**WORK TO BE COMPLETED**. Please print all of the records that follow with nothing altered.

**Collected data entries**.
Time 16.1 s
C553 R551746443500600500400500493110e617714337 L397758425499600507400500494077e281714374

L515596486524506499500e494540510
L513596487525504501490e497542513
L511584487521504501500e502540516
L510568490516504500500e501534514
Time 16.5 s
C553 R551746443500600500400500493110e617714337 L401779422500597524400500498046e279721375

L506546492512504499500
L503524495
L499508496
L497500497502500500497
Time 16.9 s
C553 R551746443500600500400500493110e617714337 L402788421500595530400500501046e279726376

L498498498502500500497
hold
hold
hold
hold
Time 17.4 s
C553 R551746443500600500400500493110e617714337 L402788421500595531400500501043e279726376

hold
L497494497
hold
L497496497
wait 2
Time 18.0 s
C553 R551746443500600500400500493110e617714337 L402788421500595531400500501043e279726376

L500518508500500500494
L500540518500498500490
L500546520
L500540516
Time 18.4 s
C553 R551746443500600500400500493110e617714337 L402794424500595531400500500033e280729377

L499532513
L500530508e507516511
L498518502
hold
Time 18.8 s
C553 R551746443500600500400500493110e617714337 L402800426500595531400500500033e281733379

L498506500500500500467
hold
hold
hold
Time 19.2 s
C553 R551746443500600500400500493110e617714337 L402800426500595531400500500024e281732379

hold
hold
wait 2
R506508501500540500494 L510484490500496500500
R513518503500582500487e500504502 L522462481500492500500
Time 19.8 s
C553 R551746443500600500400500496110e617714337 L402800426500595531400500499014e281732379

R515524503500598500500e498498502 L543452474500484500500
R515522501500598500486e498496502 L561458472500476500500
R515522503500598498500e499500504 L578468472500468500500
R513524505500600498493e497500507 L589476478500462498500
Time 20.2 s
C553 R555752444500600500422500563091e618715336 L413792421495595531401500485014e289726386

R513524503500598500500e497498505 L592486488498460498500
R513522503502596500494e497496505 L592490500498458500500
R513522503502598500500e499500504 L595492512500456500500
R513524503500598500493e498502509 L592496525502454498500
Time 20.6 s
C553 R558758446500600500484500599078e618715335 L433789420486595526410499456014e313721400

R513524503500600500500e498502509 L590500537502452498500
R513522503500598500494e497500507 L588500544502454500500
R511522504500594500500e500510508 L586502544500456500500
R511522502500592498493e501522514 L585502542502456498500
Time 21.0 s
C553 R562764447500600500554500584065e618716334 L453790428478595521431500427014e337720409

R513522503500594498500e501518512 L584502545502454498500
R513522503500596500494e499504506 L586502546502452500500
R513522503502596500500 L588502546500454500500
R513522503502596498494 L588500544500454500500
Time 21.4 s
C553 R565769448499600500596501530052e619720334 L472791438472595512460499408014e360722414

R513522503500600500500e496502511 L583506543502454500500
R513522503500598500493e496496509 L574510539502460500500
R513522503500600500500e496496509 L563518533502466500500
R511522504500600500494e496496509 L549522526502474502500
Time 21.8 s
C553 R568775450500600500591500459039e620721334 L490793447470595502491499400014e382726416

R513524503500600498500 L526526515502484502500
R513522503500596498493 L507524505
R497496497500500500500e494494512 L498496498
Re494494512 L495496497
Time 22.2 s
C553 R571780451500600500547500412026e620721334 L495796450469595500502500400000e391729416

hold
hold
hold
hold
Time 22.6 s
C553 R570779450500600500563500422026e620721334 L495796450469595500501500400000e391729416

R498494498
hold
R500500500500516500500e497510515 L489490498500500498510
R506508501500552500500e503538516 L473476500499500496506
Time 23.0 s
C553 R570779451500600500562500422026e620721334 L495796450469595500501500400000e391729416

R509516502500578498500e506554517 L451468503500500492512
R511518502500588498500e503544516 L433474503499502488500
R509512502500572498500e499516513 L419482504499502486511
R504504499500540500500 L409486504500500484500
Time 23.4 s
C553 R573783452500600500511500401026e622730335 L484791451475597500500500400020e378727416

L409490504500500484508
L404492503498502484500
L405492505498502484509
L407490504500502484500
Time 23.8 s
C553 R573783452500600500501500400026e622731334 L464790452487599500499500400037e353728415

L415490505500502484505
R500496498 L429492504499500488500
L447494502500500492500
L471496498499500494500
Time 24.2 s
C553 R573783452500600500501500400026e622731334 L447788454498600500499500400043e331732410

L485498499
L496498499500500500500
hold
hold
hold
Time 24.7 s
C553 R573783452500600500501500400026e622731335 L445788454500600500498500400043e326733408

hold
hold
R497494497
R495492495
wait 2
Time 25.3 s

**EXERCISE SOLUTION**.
Time 16.1 s
C553 R551746443500600500400500493110e617714337 L397758425499600507400500494077e281714374

L515596486524506499500e494540510
L513596487525504501490e497542513
L511584487521504501500e502540516
L510568490516504500500e501534514
Time 16.5 s
C553 R551746443500600500400500493110e617714337 L401779422500597524400500498046e279721375

L506546492512504499500
L503524495
L499508496
L497500497502500500497
Time 16.9 s
C553 R551746443500600500400500493110e617714337 L402788421500595530400500501046e279726376

L498498498502500500497
hold
hold
hold
hold
Time 17.4 s
C553 R551746443500600500400500493110e617714337 L402788421500595531400500501043e279726376

hold
L497494497
hold
L497496497
wait 2
Time 18.0 s
C553 R551746443500600500400500493110e617714337 L402788421500595531400500501043e279726376

L500518508500500500494
L500540518500498500490
L500546520
L500540516
Time 18.4 s
C553 R551746443500600500400500493110e617714337 L402794424500595531400500500033e280729377

L499532513
L500530508e507516511
L498518502
hold
Time 18.8 s
C553 R551746443500600500400500493110e617714337 L402800426500595531400500500033e281733379

L498506500500500500467
hold
hold
hold
Time 19.2 s
C553 R551746443500600500400500493110e617714337 L402800426500595531400500500024e281732379

hold
hold
wait 2
R506508501500540500494 L510484490500496500500
R513518503500582500487e500504502 L522462481500492500500
Time 19.8 s
C553 R551746443500600500400500496110e617714337 L402800426500595531400500499014e281732379

R515524503500598500500e498498502 L543452474500484500500
R515522501500598500486e498496502 L561458472500476500500
R515522503500598498500e499500504 L578468472500468500500
R513524505500600498493e497500507 L589476478500462498500
Time 20.2 s
C553 R555752444500600500422500563091e618715336 L413792421495595531401500485014e289726386

R513524503500598500500e497498505 L592486488498460498500
R513522503502596500494e497496505 L592490500498458500500
R513522503502598500500e499500504 L595492512500456500500
R513524503500598500493e498502509 L592496525502454498500
Time 20.6 s
C553 R558758446500600500484500599078e618715335 L433789420486595526410499456014e313721400

R513524503500600500500e498502509 L590500537502452498500
R513522503500598500494e497500507 L588500544502454500500
R511522504500594500500e500510508 L586502544500456500500
R511522502500592498493e501522514 L585502542502456498500
Time 21.0 s
C553 R562764447500600500554500584065e618716334 L453790428478595521431500427014e337720409

R513522503500594498500e501518512 L584502545502454498500
R513522503500596500494e499504506 L586502546502452500500
R513522503502596500500 L588502546500454500500
R513522503502596498494 L588500544500454500500
Time 21.4 s
C553 R565769448499600500596501530052e619720334 L472791438472595512460499408014e360722414

R513522503500600500500e496502511 L583506543502454500500
R513522503500598500493e496496509 L574510539502460500500
R513522503500600500500e496496509 L563518533502466500500
R511522504500600500494e496496509 L549522526502474502500
Time 21.8 s
C553 R568775450500600500591500459039e620721334 L490793447470595502491499400014e382726416

R513524503500600498500 L526526515502484502500
R513522503500596498493 L507524505
R497496497500500500500e494494512 L498496498
Re494494512 L495496497
Time 22.2 s
C553 R571780451500600500547500412026e620721334 L495796450469595500502500400000e391729416

hold
hold
hold
hold
Time 22.6 s
C553 R570779450500600500563500422026e620721334 L495796450469595500501500400000e391729416

R498494498
hold
R500500500500516500500e497510515 L489490498500500498510
R506508501500552500500e503538516 L473476500499500496506
Time 23.0 s
C553 R570779451500600500562500422026e620721334 L495796450469595500501500400000e391729416

R509516502500578498500e506554517 L451468503500500492512
R511518502500588498500e503544516 L433474503499502488500
R509512502500572498500e499516513 L419482504499502486511
R504504499500540500500 L409486504500500484500
Time 23.4 s
C553 R573783452500600500511500401026e622730335 L484791451475597500500500400020e378727416

L409490504500500484508
L404492503498502484500
L405492505498502484509
L407490504500502484500
Time 23.8 s
C553 R573783452500600500501500400026e622731334 L464790452487599500499500400037e353728415

L415490505500502484505
R500496498 L429492504499500488500
L447494502500500492500
L471496498499500494500
Time 24.2 s
C553 R573783452500600500501500400026e622731334 L447788454498600500499500400043e331732410

L485498499
L496498499500500500500
hold
hold
hold
Time 24.7 s
C553 R573783452500600500501500400026e622731335 L445788454500600500498500400043e326733408

hold
hold
R497494497
R495492495
wait 2
Time 25.3 s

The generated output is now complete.